From Poor Penmanship to Bad Communication: Many Opportunities for Medication Mishaps

ByABC News
July 20, 2006, 11:18 AM

July 20, 2006— -- A doctor's poor penmanship may soon be a thing of the past. Today in a report on medication errors, the prestigious Institute of Medicine called on physicians to electronically prescribe drugs by the year 2010.

While illegible prescriptions are one contributing factor to the 1.5 million people harmed each year by medication errors, they are not the only culprit.

The report identified patients, pharmacists, drug manufacturers, hospitals, nursing homes and doctors as contributors to the costly problem. The extra medical expense because of errors that occur in hospitals alone add up to at least $3.5 billion a year, the report said.

With approximately four out of five adults in the United States taking at least one medication a week, there is a lot of room for medication mishaps.
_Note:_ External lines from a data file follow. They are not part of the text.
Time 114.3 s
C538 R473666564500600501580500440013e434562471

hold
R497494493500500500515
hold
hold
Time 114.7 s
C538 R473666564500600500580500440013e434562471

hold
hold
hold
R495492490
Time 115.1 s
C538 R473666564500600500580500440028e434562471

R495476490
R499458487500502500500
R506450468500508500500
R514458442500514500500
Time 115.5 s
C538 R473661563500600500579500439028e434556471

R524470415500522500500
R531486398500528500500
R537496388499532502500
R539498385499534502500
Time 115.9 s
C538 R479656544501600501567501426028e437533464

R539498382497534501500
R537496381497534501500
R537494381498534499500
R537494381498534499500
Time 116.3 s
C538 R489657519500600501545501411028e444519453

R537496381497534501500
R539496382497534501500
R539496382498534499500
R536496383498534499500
Some of the most common problems are dosage, allergy and drug interaction errors. While some mistakes result in injury and death, most do not.

Dr. Neil Brooks, a family doctor in Vernon, Conn., recalled a patient who was accidentally given a sleeping pill instead of the laxative he had prescribed. The mistake occurred because the drug names doxidan and doriden were similar, he said. The patient continued to be constipated but was happy to get a restful night's sleep, he added.
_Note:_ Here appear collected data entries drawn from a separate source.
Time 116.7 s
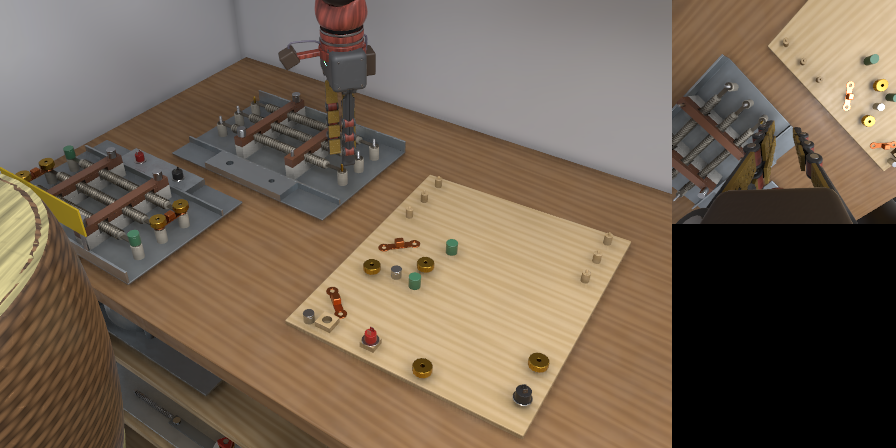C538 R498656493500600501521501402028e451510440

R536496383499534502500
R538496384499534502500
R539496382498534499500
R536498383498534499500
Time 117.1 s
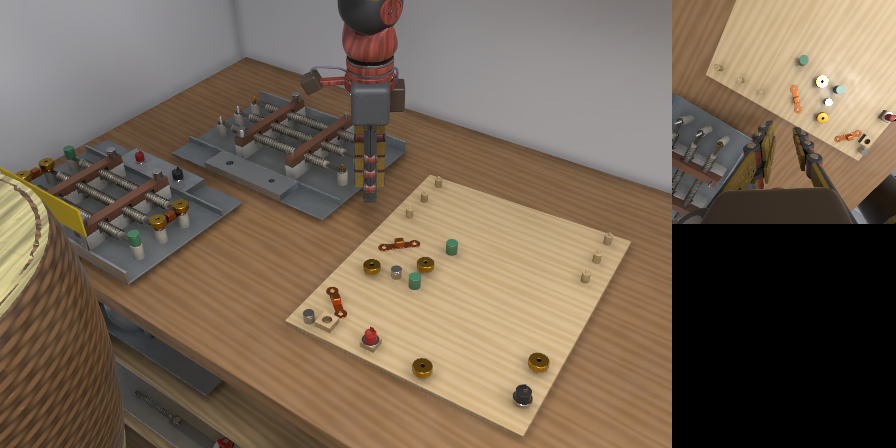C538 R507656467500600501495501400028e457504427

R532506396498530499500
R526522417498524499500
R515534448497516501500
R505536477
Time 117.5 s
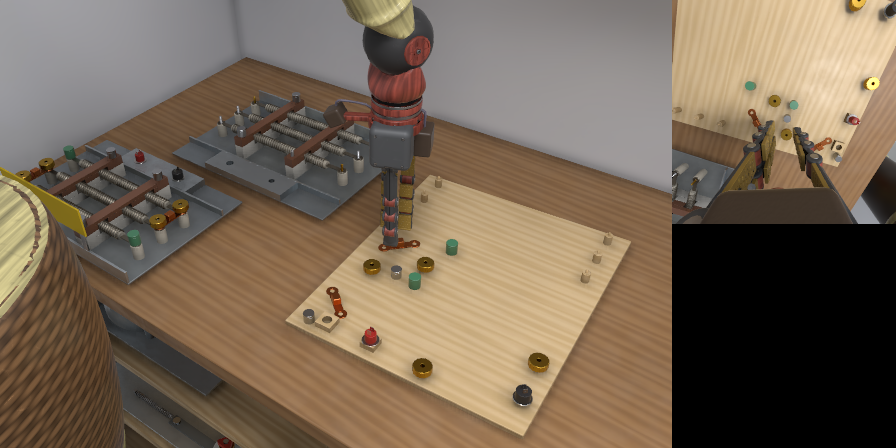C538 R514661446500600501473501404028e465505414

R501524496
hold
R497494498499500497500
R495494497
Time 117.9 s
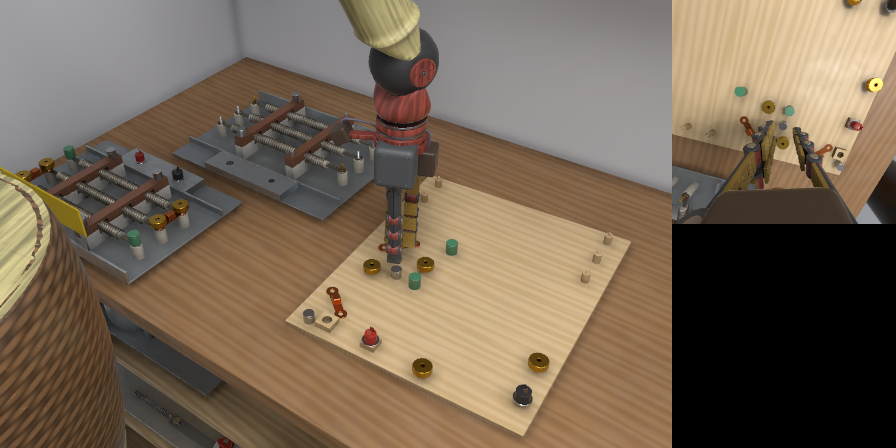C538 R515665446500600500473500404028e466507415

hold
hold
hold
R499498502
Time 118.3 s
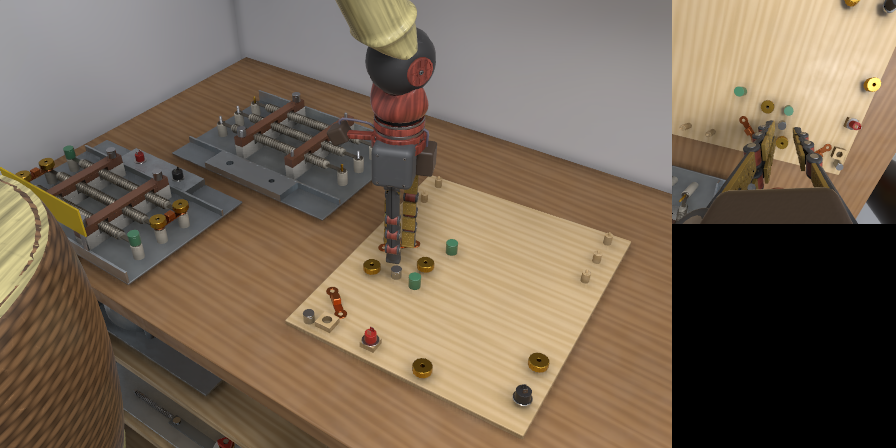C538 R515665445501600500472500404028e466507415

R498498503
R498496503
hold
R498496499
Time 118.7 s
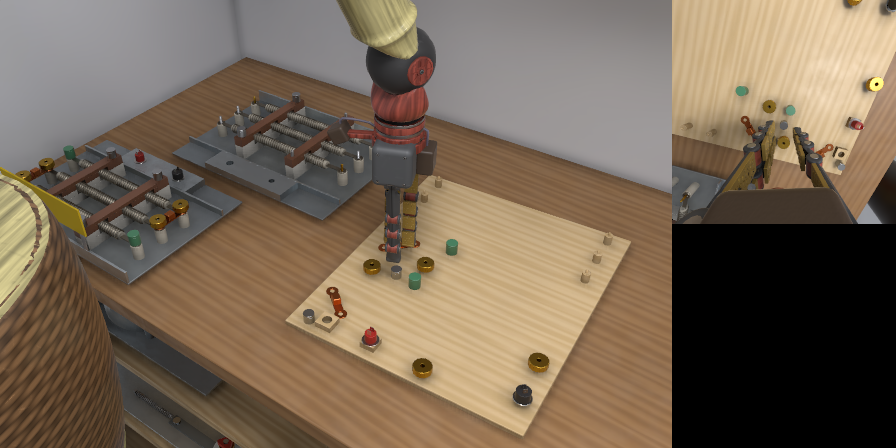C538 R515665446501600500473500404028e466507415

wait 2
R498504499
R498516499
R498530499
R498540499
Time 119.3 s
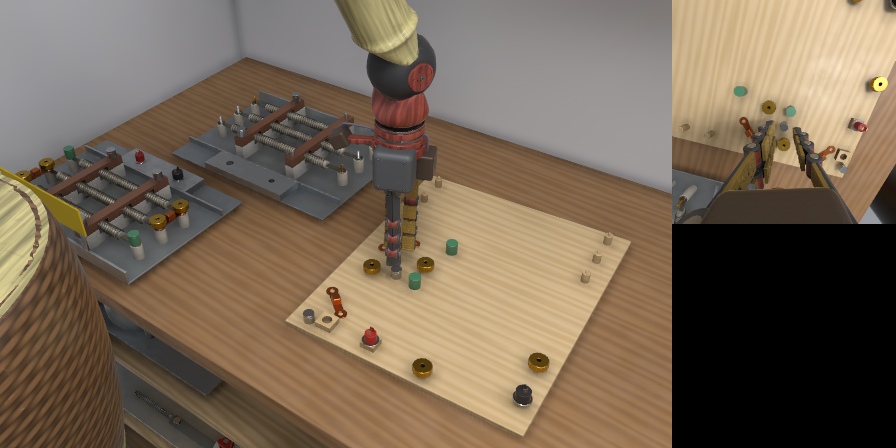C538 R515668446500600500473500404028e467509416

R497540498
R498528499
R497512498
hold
However, it's important to stop all medication errors, even those that do not cause injury or death, because "they can all become serious," said Charles Inlander, one of the authors of the report, and president of the People's Medical Society, a consumer health advocacy group.

To this end, the report recommends that patients be informed and suggests it is a patient's right to know of all medication errors regardless of harm to patients.

"These are errors that can be fixed," said Inlander. There should be "zero tolerance" for medication mishaps, he added.

Everyone from doctors and patients to pharmacists and drug companies are part of the solutions the report recommends.

Keeping an updated medication list, double-checking the name of the drug dispensed at the pharmacy and asking more questions of doctors and pharmacists are just three of the many things patients can do to minimize their risk of a medication error.